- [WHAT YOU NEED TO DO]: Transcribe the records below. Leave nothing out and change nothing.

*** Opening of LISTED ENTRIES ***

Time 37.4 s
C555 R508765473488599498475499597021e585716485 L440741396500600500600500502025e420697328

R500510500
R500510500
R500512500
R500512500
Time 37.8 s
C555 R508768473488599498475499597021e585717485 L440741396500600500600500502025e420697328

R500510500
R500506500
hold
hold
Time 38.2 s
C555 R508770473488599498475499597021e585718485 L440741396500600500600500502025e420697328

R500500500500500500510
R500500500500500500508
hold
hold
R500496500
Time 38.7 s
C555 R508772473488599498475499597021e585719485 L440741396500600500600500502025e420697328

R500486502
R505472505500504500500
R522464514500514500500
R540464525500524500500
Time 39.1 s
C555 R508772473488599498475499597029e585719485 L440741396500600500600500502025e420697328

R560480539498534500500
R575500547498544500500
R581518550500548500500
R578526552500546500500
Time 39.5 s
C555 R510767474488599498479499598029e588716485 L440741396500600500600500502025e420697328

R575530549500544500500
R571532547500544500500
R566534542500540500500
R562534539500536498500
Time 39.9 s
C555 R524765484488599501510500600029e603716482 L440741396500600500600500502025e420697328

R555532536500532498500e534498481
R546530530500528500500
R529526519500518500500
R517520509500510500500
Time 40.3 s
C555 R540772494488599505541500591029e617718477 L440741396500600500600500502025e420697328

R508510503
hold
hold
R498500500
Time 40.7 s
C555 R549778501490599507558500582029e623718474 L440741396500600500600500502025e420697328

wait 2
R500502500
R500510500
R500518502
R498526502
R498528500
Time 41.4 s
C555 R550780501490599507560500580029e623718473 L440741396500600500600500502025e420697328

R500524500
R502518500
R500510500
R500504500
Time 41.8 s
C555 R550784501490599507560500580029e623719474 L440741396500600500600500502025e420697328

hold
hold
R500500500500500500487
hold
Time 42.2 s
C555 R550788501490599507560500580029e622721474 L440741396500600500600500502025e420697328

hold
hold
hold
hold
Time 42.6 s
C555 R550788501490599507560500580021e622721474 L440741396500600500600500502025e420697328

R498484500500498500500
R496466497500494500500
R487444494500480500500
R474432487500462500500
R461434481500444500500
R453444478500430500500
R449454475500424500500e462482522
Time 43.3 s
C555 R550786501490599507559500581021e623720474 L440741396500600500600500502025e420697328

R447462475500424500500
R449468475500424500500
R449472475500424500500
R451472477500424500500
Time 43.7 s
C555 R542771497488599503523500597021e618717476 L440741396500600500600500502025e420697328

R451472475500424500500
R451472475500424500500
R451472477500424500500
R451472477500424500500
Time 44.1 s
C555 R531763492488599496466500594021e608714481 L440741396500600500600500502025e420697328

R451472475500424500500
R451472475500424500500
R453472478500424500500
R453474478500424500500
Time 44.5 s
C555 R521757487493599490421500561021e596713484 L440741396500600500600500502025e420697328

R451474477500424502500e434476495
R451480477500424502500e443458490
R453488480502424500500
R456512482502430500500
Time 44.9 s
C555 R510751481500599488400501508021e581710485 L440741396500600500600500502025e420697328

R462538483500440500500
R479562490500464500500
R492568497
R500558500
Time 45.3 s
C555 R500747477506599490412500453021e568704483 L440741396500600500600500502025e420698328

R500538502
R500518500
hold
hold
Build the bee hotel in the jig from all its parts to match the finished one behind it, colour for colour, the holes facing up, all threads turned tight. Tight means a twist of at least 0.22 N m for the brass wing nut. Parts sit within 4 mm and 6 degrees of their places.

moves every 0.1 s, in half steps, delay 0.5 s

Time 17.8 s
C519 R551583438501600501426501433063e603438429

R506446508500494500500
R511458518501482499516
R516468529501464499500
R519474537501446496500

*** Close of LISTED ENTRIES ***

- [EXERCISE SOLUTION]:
Time 37.4 s
C555 R508765473488599498475499597021e585716485 L440741396500600500600500502025e420697328

R500510500
R500510500
R500512500
R500512500
Time 37.8 s
C555 R508768473488599498475499597021e585717485 L440741396500600500600500502025e420697328

R500510500
R500506500
hold
hold
Time 38.2 s
C555 R508770473488599498475499597021e585718485 L440741396500600500600500502025e420697328

R500500500500500500510
R500500500500500500508
hold
hold
R500496500
Time 38.7 s
C555 R508772473488599498475499597021e585719485 L440741396500600500600500502025e420697328

R500486502
R505472505500504500500
R522464514500514500500
R540464525500524500500
Time 39.1 s
C555 R508772473488599498475499597029e585719485 L440741396500600500600500502025e420697328

R560480539498534500500
R575500547498544500500
R581518550500548500500
R578526552500546500500
Time 39.5 s
C555 R510767474488599498479499598029e588716485 L440741396500600500600500502025e420697328

R575530549500544500500
R571532547500544500500
R566534542500540500500
R562534539500536498500
Time 39.9 s
C555 R524765484488599501510500600029e603716482 L440741396500600500600500502025e420697328

R555532536500532498500e534498481
R546530530500528500500
R529526519500518500500
R517520509500510500500
Time 40.3 s
C555 R540772494488599505541500591029e617718477 L440741396500600500600500502025e420697328

R508510503
hold
hold
R498500500
Time 40.7 s
C555 R549778501490599507558500582029e623718474 L440741396500600500600500502025e420697328

wait 2
R500502500
R500510500
R500518502
R498526502
R498528500
Time 41.4 s
C555 R550780501490599507560500580029e623718473 L440741396500600500600500502025e420697328

R500524500
R502518500
R500510500
R500504500
Time 41.8 s
C555 R550784501490599507560500580029e623719474 L440741396500600500600500502025e420697328

hold
hold
R500500500500500500487
hold
Time 42.2 s
C555 R550788501490599507560500580029e622721474 L440741396500600500600500502025e420697328

hold
hold
hold
hold
Time 42.6 s
C555 R550788501490599507560500580021e622721474 L440741396500600500600500502025e420697328

R498484500500498500500
R496466497500494500500
R487444494500480500500
R474432487500462500500
R461434481500444500500
R453444478500430500500
R449454475500424500500e462482522
Time 43.3 s
C555 R550786501490599507559500581021e623720474 L440741396500600500600500502025e420697328

R447462475500424500500
R449468475500424500500
R449472475500424500500
R451472477500424500500
Time 43.7 s
C555 R542771497488599503523500597021e618717476 L440741396500600500600500502025e420697328

R451472475500424500500
R451472475500424500500
R451472477500424500500
R451472477500424500500
Time 44.1 s
C555 R531763492488599496466500594021e608714481 L440741396500600500600500502025e420697328

R451472475500424500500
R451472475500424500500
R453472478500424500500
R453474478500424500500
Time 44.5 s
C555 R521757487493599490421500561021e596713484 L440741396500600500600500502025e420697328

R451474477500424502500e434476495
R451480477500424502500e443458490
R453488480502424500500
R456512482502430500500
Time 44.9 s
C555 R510751481500599488400501508021e581710485 L440741396500600500600500502025e420697328

R462538483500440500500
R479562490500464500500
R492568497
R500558500
Time 45.3 s
C555 R500747477506599490412500453021e568704483 L440741396500600500600500502025e420698328

R500538502
R500518500
hold
hold
Build the bee hotel in the jig from all its parts to match the finished one behind it, colour for colour, the holes facing up, all threads turned tight. Tight means a twist of at least 0.22 N m for the brass wing nut. Parts sit within 4 mm and 6 degrees of their places.

moves every 0.1 s, in half steps, delay 0.5 s

Time 17.8 s
C519 R551583438501600501426501433063e603438429

R506446508500494500500
R511458518501482499516
R516468529501464499500
R519474537501446496500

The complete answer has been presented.